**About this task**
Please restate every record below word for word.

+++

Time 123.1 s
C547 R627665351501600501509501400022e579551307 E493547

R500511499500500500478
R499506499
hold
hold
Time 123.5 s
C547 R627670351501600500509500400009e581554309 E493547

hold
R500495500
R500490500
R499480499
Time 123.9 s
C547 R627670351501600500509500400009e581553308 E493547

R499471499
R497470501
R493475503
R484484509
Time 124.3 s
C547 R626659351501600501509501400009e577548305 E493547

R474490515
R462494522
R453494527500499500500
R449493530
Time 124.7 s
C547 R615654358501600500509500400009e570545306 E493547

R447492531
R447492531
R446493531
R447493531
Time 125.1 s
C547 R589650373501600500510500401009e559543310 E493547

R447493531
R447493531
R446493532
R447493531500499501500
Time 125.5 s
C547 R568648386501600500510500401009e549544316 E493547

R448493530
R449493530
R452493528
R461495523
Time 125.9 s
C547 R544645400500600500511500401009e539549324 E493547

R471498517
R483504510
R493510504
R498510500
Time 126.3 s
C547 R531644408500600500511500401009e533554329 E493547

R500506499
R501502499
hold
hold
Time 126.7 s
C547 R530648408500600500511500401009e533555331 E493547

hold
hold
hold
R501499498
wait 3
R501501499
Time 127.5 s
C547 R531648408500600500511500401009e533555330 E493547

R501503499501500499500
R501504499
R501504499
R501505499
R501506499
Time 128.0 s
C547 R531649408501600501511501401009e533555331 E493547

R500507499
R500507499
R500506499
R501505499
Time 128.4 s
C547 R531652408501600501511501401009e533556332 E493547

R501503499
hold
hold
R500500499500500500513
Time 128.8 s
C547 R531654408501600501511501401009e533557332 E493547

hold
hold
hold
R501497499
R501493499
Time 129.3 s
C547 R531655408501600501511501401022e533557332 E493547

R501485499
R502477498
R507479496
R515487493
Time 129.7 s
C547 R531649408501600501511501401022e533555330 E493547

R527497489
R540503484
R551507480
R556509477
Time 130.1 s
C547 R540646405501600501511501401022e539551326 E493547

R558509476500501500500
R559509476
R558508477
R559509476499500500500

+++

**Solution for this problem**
Time 123.1 s
C547 R627665351501600501509501400022e579551307 E493547

R500511499500500500478
R499506499
hold
hold
Time 123.5 s
C547 R627670351501600500509500400009e581554309 E493547

hold
R500495500
R500490500
R499480499
Time 123.9 s
C547 R627670351501600500509500400009e581553308 E493547

R499471499
R497470501
R493475503
R484484509
Time 124.3 s
C547 R626659351501600501509501400009e577548305 E493547

R474490515
R462494522
R453494527500499500500
R449493530
Time 124.7 s
C547 R615654358501600500509500400009e570545306 E493547

R447492531
R447492531
R446493531
R447493531
Time 125.1 s
C547 R589650373501600500510500401009e559543310 E493547

R447493531
R447493531
R446493532
R447493531500499501500
Time 125.5 s
C547 R568648386501600500510500401009e549544316 E493547

R448493530
R449493530
R452493528
R461495523
Time 125.9 s
C547 R544645400500600500511500401009e539549324 E493547

R471498517
R483504510
R493510504
R498510500
Time 126.3 s
C547 R531644408500600500511500401009e533554329 E493547

R500506499
R501502499
hold
hold
Time 126.7 s
C547 R530648408500600500511500401009e533555331 E493547

hold
hold
hold
R501499498
wait 3
R501501499
Time 127.5 s
C547 R531648408500600500511500401009e533555330 E493547

R501503499501500499500
R501504499
R501504499
R501505499
R501506499
Time 128.0 s
C547 R531649408501600501511501401009e533555331 E493547

R500507499
R500507499
R500506499
R501505499
Time 128.4 s
C547 R531652408501600501511501401009e533556332 E493547

R501503499
hold
hold
R500500499500500500513
Time 128.8 s
C547 R531654408501600501511501401009e533557332 E493547

hold
hold
hold
R501497499
R501493499
Time 129.3 s
C547 R531655408501600501511501401022e533557332 E493547

R501485499
R502477498
R507479496
R515487493
Time 129.7 s
C547 R531649408501600501511501401022e533555330 E493547

R527497489
R540503484
R551507480
R556509477
Time 130.1 s
C547 R540646405501600501511501401022e539551326 E493547

R558509476500501500500
R559509476
R558508477
R559509476499500500500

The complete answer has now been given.